Hi again Coco ~ Did you use the oil or the avocado? If you used the oil - what kind and how much did you use? Thank you! *Ü*

coco
07-26-2009, 12:38 PM
it's up there in my second post. i used 1 cup of grapeseed oil.

DebB
07-26-2009, 01:47 PM
Oops, sorry! I got too excited to read all the posts! *Ü*

coco
07-26-2009, 02:09 PM
no problem!:)

if anyone tries it w avo before me please let me know how it turns out. i'll come back w a comparison after i've tried them both myself. not soon though, can't say i miss mayo enough to eat that much of it!

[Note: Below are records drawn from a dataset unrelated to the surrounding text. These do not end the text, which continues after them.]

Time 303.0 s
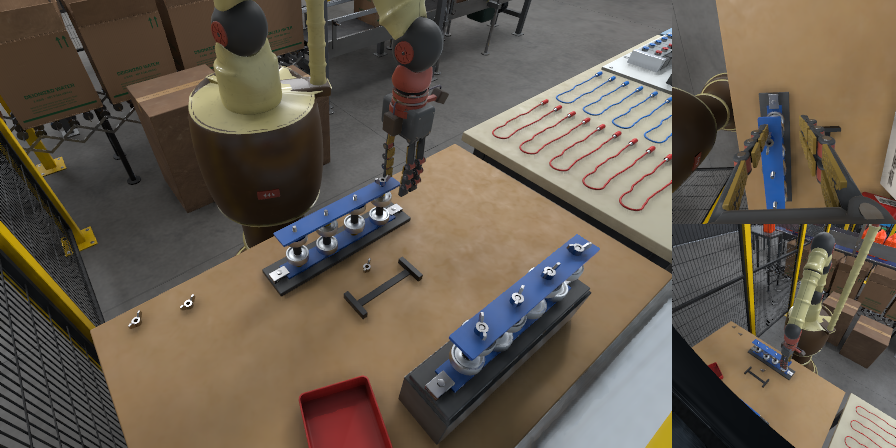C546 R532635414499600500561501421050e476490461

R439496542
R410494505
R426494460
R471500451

i'm going to make either the cillantro-dill pesto or the creamy alfredo sauce or the creamy spinach sauce w pine nut parmesan from that site over zucchini noodles for dinner tonight. my dad is willing to try my "cooking" so we'll see how it goes! he liked his spinach and fruit breakfast smoothies and the banana ice scream and chocolate sauce i made after lunch today so i have high hopes. wish me luck;)

smiley
07-26-2009, 03:40 PM
I wanna try this recipe and was wondering what you used for herbal seasoning?

coco
07-26-2009, 05:05 PM
i used pretty much what she suggests on the site, a bit of paprika, some cumin and a touch of cayenne. very lovely.

veganman
07-26-2009, 11:36 PM
I like to substitute soaked chia seed in a ratio of about 1 to 4 or 1 to 8 (chia to water) for olive oil. I then blen them in the vita mix. Great for recipes.

coco
07-28-2009, 04:50 PM
made the eggless egg salad. can't resize pics right now so here's a link to the recipe and some photos. it was excellent, wins another *sad* dad meal approval!

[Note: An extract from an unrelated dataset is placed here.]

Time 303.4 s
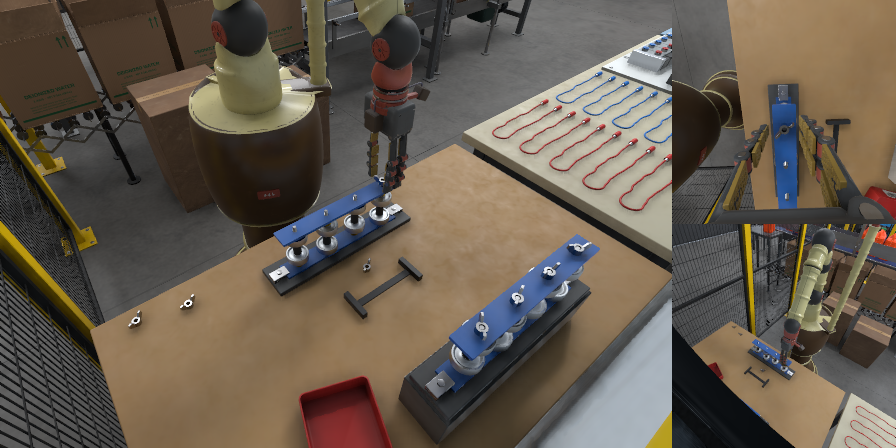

http://www.rawfoodsupport.com/read.php?4,147479

spicyfull
07-29-2009, 01:54 AM
What a Bounty of RECIPES........Thanks SO MUCH FOR SHARING.

coco
07-29-2009, 08:00 AM
let me know if anyone tries it!

i'm still waiting for some dulse of kelp so i can give the mock tuna a go and use up the rest of the mayo. i'd like to make the recipe again with avocado in place of the oil to see how it tastes. the more natural the better, i can easily do without the oil!

fruitandveggies
08-02-2009, 07:16 PM
This sounds yummy! I'm obsessed with Vegenaise, so I really need a raw alternative. One question though, where can you get raw almonds still? I thought they all legally had to be pasturized now (in the US).

Tirza
08-27-2009, 09:11 PM
Holy moly, 1-1¼ cups of oil? That's a lot of oil. How long will it last in the fridge?

Here's another version that only needs half a cup of oil. They use agar agar for thickening instead. Anyone tried it?
http://www.youtube.com/watch?v=njOeR9e1Dn0&feature=related

Agar Agar is warmed enough to melt when it is blended in a high speed blender.

Instead of using even the 1/2 c. of oil, use the same amount of Chia gel to thicken.

laura-jane
09-26-2009, 06:31 AM
That recipe sounds delicious. I haven't tried it yet though as I don't have all the ingredients on hand.

Here's the staple raw mayonnaise recipe (http://rawtarian.wordpress.com/2009/09/23/raw-mayonnaise-recipe/) that we use at our place. It does call for macadamia nuts which can be expensive, but, in my opinion, it's worth it. It tastes like Miracle Whip to me. It's even got the zip!!